The other modes riff on the mechanics in various gentle ways. Arcade Mode strips away coins completely, so you can Rambo your way through pumpkins with shotguns and rocket launchers without qualms. Hardcore Mode is simply a harder, more punishing and more curse-filled version of Classic, while Money Dripper includes cash but then leeches the coins away from you over time. You have to keep killing and buying and killing again if you want to hold onto your millions. Finally, there’s Explosive Mode, which just hands you a rocket launcher with infinite ammo and then tosses the pumpkins your way. We seem to remember playing something similar in Goldeneye on the N64.

It’s all smoke and mirrors, of course. These are all presented as modes when they could have been a more fully functioning and customisable settings screen, but we’re still happy they are there. Because without them, Bones of Halloween would have been even more threadbare.
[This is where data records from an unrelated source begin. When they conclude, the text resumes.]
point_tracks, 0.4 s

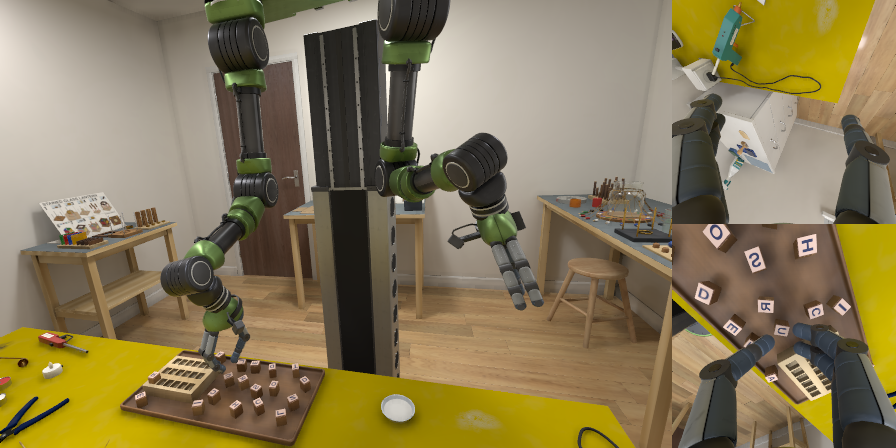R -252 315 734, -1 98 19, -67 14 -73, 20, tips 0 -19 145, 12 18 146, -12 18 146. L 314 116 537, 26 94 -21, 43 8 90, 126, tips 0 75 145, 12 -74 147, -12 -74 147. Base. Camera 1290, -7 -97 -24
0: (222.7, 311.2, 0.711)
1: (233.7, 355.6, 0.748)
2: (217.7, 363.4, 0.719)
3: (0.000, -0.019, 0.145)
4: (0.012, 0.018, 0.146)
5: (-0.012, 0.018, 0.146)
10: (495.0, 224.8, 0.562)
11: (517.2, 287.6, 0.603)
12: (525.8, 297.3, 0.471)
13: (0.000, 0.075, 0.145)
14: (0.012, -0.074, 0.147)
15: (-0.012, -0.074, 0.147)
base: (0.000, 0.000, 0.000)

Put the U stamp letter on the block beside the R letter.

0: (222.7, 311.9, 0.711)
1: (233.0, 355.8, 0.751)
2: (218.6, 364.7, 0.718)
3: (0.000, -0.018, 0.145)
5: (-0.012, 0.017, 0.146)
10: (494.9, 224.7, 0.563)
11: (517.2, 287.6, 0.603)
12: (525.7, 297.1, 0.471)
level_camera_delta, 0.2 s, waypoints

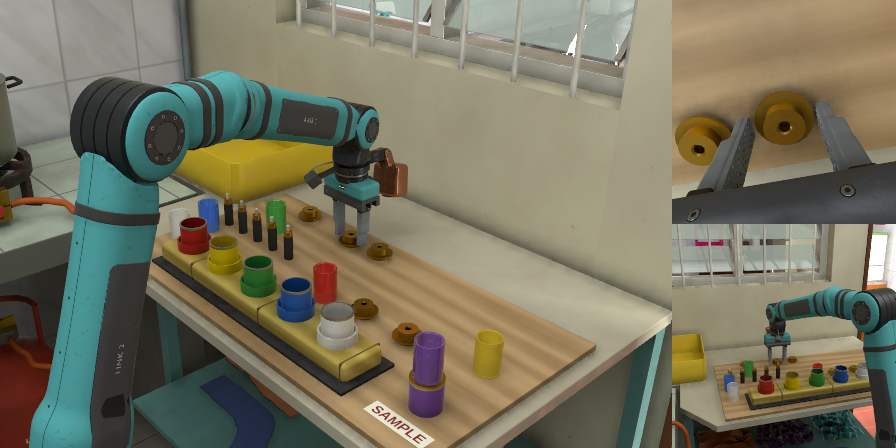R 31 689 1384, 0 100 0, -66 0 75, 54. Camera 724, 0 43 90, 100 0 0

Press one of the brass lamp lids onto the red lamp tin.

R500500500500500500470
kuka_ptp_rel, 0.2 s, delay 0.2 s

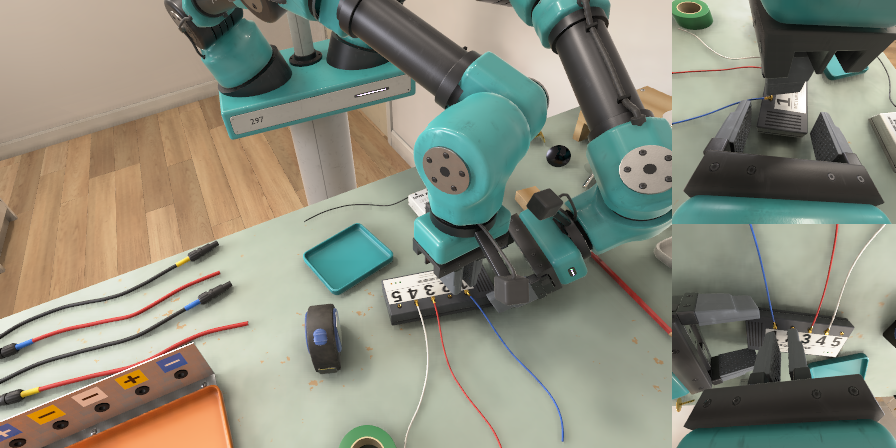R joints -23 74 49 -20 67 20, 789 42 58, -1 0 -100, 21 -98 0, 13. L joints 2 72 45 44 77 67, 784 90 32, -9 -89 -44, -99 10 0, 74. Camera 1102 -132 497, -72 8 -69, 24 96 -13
The Bones in the title is appropriate, because there’s no meat on them at all. 

No matter the mode you choose, you’re going to be killing pumpkins and only pumpkins. There’s not much variation or escalation to them, so you better enjoy getting covered in pumpkin gibs. And a single arena is beyond paltry. Considering there are no landmarks in the arena either – just trees to duck behind, and corners to get cornered in – it’s difficult to even label it as an arena.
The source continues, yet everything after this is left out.